Hatice, “Vaktinden önce doğmuş” demektir.
Zeynep, “tombul” demektir…
Gonca, Yonca, Gül, Bilge, Irmak, Deniz, Doğa, Başak, Begüm, Burcu, Türkan, Türkü, Hatun, Işıl, Öykü, Sevim, Toprak, Ülkü, Aykız, Bengü vs. gibi öz Türkçe isimler dururken, neden Arapça – İbranice isimleri çocuklarımıza koymakta ısrar ediyoruz?
Mesela Osman, Arapça bir isimdir. “Yılan yavrusu” demektir…
Öz Türkçe “Yiğit” gibi bir isim dururken, el kadar çocuğa yılan yavrusu ismi konması akıl işi mi?
Araplardan ayrı bir kültür geleneği olan Türk milleti içinde, hâlâ İslam dini ile Araplığı ayıramayanlara, şalvarı ve hurmayı dinin gereklerinden sayanlara rastlayabiliyoruz.
Bunlar, (…) koyu Arap milliyetçiliğine hizmet ettiklerinin farkında değiller…
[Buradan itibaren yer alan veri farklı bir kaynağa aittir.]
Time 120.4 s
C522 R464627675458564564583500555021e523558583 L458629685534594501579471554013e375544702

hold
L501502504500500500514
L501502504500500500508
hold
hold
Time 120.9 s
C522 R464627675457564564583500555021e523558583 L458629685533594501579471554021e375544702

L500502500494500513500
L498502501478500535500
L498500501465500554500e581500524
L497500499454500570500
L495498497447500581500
Asimile olmak çocuklarınıza Türkçe adlar vermemekle başlar…
Dilini özünü unutursun… Özün dışında herkese her şeye benzersin…
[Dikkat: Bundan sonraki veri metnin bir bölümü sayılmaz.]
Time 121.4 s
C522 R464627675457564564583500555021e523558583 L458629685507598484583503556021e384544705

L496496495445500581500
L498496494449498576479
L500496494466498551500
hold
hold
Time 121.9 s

Ulusal benliğini, dilini ve kültürünü koruyamayan vatanını da toprağını da koruyamaz…
Bu günden sonra çarşıda, pazarda, sokakta, devlet görevleri işlerinde yalnız ve yalnız Türkçe konuşulacaktır…
Türkçe konuş!, Türkçe selamlaş!, Türkçe düşün!, Türkçe oku!, Türkçe yaz!, Türkçe dua et!, Türkçe giyin!, Türkçe gez!, Türkçe sev!